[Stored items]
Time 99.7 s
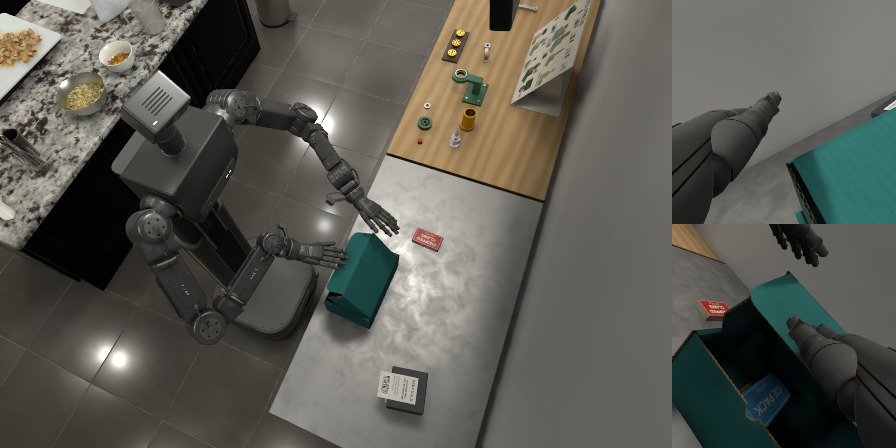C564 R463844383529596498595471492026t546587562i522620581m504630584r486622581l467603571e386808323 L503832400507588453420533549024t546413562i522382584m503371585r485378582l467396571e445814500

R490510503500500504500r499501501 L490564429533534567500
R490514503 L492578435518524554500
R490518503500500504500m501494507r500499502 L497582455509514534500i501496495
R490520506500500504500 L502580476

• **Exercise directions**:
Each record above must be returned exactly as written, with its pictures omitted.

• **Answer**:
Time 99.7 s
C564 R463844383529596498595471492026t546587562i522620581m504630584r486622581l467603571e386808323 L503832400507588453420533549024t546413562i522382584m503371585r485378582l467396571e445814500

R490510503500500504500r499501501 L490564429533534567500
R490514503 L492578435518524554500
R490518503500500504500m501494507r500499502 L497582455509514534500i501496495
R490520506500500504500 L502580476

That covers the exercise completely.